Вечером я был в Большом зале – клянусь, такого скопления людей не видел там за всю историю моих визитов в Филармонию, а это все же сорок лет жизни.
Этих людей собрало одно лишь «сарафанное радио».
Теофилыч был проездом из Германии, где он лечился, и неожиданно решил дать концерт в Питере – причем здесь он играл всегда в Малом зале, а в этот раз – в Большом, при выключенных люстрах.
Похоже, это было его последнее выступление в России. Он умер в начале августа, через несколько недель. Интересно, в связи с тем, что концерт был необъявленным, в биографии Рихтера о нем нет упоминаний.
Я слышал и видел Рихтера!
Интересно представить, кого слышал и видел сам Рихтер.
…Филармония сейчас – это остров искусств.
Ей везет. Она в надежных руках.
Многим там заправляет Евгений Петровский – музыкант и опытный администратор, которого, кажется, любит весь Питер – во всяком случае, та его часть, которая посещает Филармонию.
Каждый концерт не может быть гениальным.
Но «средний», проходной уровень – в Филармонии это отнюдь уровень не средний.
…Я сейчас выбираюсь в два места: либо за границу,
либо в Филармонию.
Я человек очень скверного характера.
…Недавно приезжала в гости дивная пианистка Алена Аренкова.
Она чудесно играла на моем рояле, мой друг пел.
Потом она подозрительно посмотрела на меня и сказала:
— Черт, я же забыла, Леша, что при тебе нельзя играть. Играть в твоем доме можно только гениально.
Неправда.
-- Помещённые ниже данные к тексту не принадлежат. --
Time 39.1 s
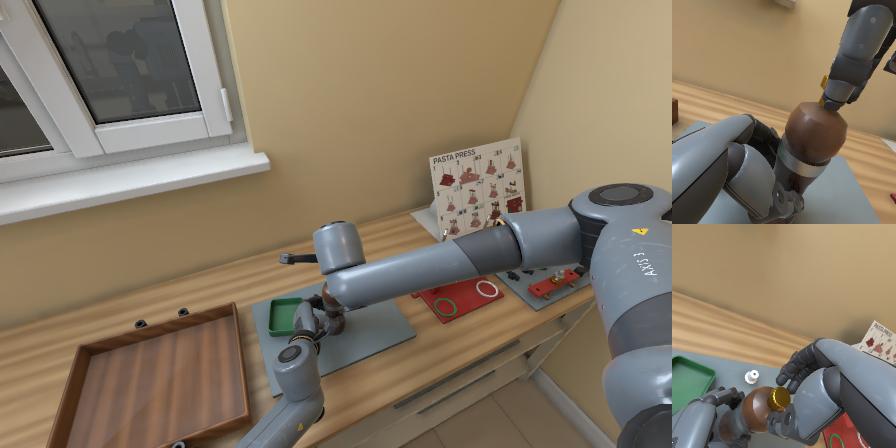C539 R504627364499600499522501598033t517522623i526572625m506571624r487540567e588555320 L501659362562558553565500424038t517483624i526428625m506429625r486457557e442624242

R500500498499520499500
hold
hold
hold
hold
Я вполне допускаю нормальное профессиональное исполнение, но вот чего не прощаю, так это откровенной халтуры.
Я не сторонник одних лишь гениев.
Я всегда поддерживаю крепкий средний уровень – возможно, он и есть культура.
При всей невыносимости, при всем моем крайне скверном характере, я могу сказать, что в городе есть лишь одно культурное пространство, если говорить о музыке, где мой отвратительный нрав не может развернуться. Где музыка живет на уровне высочайшем, или крепчайшем «среднем» (слово беру в кавычки, потому как это как раз не средний, если так судить).
В Филармонии средний уровень в полушаге от высочайшего.
В этом смысле уникальное место, как бы отделенное от иного культурного мира Петербурга.
Хорошо рассказал, ёмко. И про филармонию, и про музыку, и про жизнь. Про жизнь в музыке. Про музыкальную жизнь. И даже немножко про меня - правда, не в тексте :) А вот мою фотографию с Кауфманом не разместил! Только мою с тобой, а Кауфмана самого по себе.